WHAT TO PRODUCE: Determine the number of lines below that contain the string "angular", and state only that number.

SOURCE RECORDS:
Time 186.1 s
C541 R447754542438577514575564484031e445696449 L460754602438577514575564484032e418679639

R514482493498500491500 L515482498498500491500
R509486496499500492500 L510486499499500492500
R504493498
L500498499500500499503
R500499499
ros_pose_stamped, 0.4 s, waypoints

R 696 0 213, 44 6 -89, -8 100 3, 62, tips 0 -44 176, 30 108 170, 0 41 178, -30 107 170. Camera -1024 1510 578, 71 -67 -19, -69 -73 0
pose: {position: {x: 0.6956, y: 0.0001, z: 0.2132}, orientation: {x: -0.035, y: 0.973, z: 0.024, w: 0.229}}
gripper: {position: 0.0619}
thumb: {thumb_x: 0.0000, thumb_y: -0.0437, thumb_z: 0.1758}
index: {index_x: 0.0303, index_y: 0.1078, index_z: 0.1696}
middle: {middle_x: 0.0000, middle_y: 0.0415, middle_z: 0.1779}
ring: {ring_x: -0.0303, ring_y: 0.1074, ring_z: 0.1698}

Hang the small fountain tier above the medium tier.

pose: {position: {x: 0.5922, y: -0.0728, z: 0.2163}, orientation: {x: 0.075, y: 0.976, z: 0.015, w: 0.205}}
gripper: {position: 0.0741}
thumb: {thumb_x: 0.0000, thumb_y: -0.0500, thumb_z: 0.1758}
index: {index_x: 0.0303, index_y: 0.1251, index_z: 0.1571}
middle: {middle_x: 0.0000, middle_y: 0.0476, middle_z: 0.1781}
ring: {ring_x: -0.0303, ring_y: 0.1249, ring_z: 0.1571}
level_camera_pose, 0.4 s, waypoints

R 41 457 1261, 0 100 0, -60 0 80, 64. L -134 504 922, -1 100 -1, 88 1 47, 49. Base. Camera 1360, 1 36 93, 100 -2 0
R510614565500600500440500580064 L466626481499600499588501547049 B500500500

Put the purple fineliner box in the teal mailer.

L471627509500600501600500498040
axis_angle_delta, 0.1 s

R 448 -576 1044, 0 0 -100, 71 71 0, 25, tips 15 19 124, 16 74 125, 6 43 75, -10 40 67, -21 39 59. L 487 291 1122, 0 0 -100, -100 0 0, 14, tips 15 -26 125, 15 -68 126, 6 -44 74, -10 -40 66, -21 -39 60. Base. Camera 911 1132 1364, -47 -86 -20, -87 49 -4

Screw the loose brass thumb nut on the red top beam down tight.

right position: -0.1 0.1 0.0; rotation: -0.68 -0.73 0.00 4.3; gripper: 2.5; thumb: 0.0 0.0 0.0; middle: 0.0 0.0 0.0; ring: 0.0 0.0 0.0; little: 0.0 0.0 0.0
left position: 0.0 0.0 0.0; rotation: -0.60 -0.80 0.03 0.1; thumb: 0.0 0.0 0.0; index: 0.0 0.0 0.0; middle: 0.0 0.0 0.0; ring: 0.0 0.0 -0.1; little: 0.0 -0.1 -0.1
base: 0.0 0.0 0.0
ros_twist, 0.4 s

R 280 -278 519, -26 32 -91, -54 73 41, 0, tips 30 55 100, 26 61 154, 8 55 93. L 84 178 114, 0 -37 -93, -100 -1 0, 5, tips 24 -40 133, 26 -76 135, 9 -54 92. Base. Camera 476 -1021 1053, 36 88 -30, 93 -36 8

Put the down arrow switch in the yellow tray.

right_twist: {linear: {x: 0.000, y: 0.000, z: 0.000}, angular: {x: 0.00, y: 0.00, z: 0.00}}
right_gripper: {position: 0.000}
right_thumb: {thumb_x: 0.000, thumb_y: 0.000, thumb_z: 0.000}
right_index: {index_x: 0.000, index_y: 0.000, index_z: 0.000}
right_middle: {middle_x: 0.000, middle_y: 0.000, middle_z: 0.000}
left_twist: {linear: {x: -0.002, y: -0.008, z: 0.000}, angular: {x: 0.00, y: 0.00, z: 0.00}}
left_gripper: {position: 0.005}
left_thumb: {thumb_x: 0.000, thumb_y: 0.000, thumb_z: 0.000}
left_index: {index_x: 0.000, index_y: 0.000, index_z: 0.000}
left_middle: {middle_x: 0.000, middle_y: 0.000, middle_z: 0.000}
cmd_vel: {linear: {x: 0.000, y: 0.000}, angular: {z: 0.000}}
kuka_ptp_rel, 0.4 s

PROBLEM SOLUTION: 3